Hanamichi or flower path is the walkway, which is used to for entering and exiting for the performers, and it extends into the spectator’s area. Things like trap doors and rotating steps were added way back in the eighteenth century. The rotating stage was invented in the Kyoho period and was called as Mawari-butai. The technique involved a separate circular stage placed on wheel, in center of the original stage. If the circular stage was rotated in full light, it was known as Akaten or lighted revolve and if the lights of stage were dimmed when the platform is revolved, which was known as Kuraten or darken revolve.  The trap doors were known as Seri, which were used to either lower or raise an actor on to stage. This was used to achieve the effect of raising the whole scene on to the stage or declining the whole scene from the stage.

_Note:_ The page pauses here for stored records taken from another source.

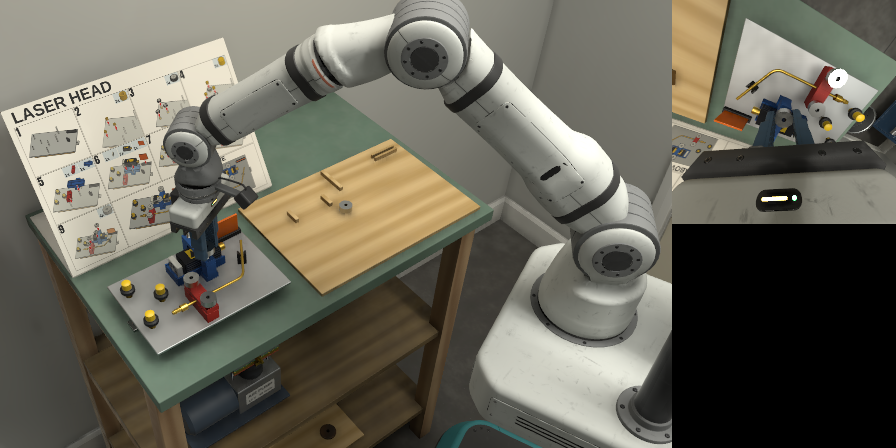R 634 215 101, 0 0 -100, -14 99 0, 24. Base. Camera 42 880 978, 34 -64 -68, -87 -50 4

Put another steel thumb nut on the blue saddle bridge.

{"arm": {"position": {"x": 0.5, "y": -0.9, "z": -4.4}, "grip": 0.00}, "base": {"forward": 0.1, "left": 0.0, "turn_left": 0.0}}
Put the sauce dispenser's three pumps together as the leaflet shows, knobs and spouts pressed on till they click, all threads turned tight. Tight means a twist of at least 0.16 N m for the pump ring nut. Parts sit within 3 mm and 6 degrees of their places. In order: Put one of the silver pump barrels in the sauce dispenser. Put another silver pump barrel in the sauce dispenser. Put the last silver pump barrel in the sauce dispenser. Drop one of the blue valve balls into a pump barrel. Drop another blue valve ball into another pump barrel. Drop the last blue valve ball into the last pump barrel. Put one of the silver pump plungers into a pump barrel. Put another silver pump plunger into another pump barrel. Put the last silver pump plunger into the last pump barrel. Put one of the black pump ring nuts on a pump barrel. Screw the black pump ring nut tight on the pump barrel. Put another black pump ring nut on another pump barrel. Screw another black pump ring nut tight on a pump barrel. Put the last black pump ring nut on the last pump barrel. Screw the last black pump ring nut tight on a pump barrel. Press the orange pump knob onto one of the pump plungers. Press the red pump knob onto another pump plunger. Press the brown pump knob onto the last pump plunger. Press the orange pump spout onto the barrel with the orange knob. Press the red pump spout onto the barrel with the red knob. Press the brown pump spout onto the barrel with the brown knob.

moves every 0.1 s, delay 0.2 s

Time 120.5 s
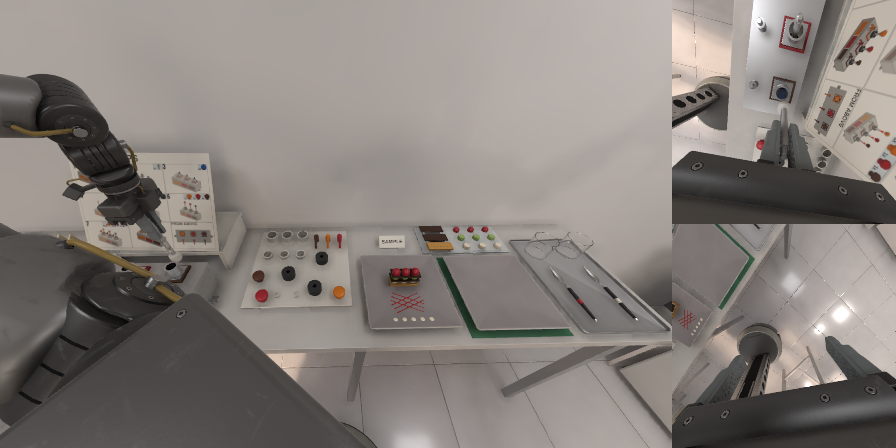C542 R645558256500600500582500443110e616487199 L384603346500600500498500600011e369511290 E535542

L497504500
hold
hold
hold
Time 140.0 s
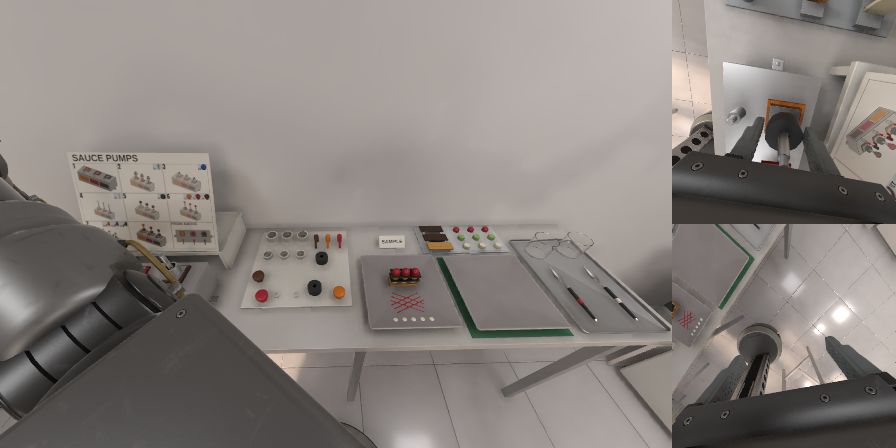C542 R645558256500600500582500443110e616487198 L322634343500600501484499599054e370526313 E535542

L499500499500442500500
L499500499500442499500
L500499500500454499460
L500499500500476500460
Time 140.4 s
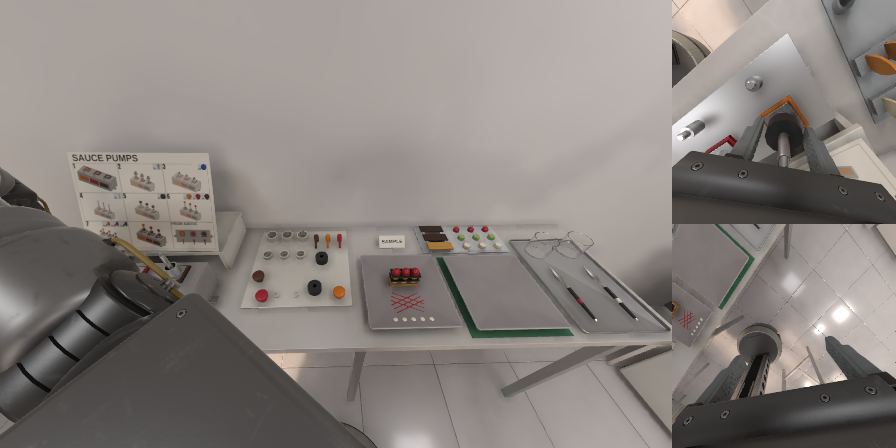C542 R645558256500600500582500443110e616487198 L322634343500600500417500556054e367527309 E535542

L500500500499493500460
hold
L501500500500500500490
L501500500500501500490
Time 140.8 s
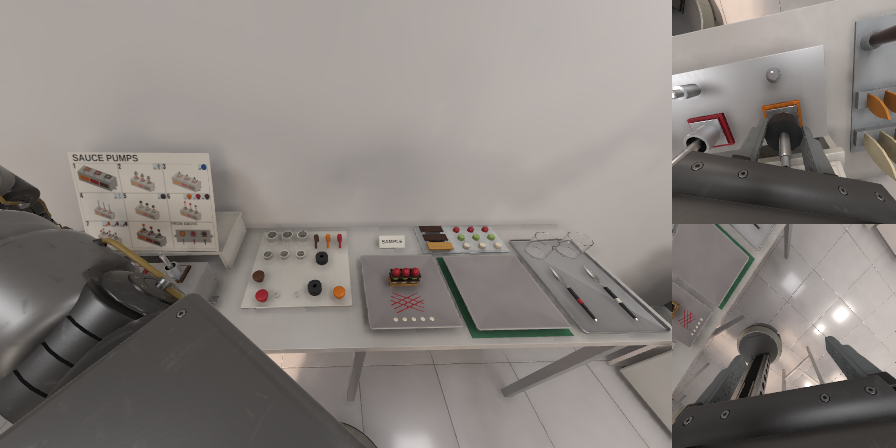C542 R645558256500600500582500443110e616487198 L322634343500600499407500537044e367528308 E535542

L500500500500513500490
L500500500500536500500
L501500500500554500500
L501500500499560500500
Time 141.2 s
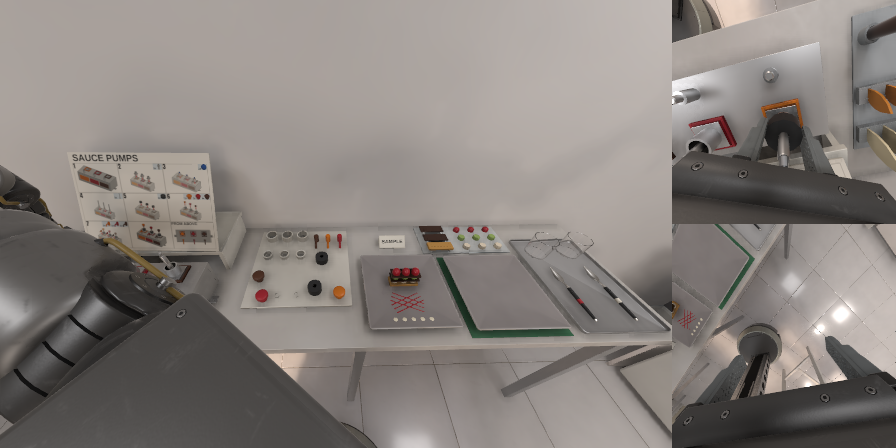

The spectators were made to believe that the actor is flying by attaching wires to the costumes of the actor. This technique was known as Chunori. This technique was made in the nineteenth century. Tricks like this and many other tricks are known as Keren, meaning playing to the gallery. They are used to refer to the sudden appearance and disappearance of the performers. Hiki Dagu was mobile stage place on wagons. They were used to change the scene in between when the actors were still performing on stage and when the curtains weren’t drawn. This technique was taken further and was used on actors. The actors used to perform on wheeled platform and at the end of the performance some men used to push that platform away from the eyes of the spectators. These men were also used to remove or add a scene or prop and were known as Kuroko. To decrease their visibility to the audience they were made to dress in black. Modern theaters have become more and more better when compared to the traditional theaters.

In this modern age Kabuki is still famous and has gained immense traditional importance. A statue of Okuni was erected in 2003 in Pontocho district. There are many renowned Kabuki theaters in the cities of Tokyo, Osaka and Kyoto.  The famous performers of Kabuki are given chance to act in movies and television series. Bando Tamasaburo was a very famous kabuki performer as well as an actor who performed in many films especially in the female character or Annagata.  Females are also a part of the performance now instead of only men who used to perform the Annagata roles. In fact after the World War II all female groups were also formed which were known as Ichikawa Kabuki-za. Many kabuki troupes perform on international level also like America and Europe. International plays have been rewritten for kabuki performances. Kabuki is also referred to as Anime. In 2005, UNESCO declared kabuki as “Masterpiece of the Oral and Intangible Heritage of Humanity”.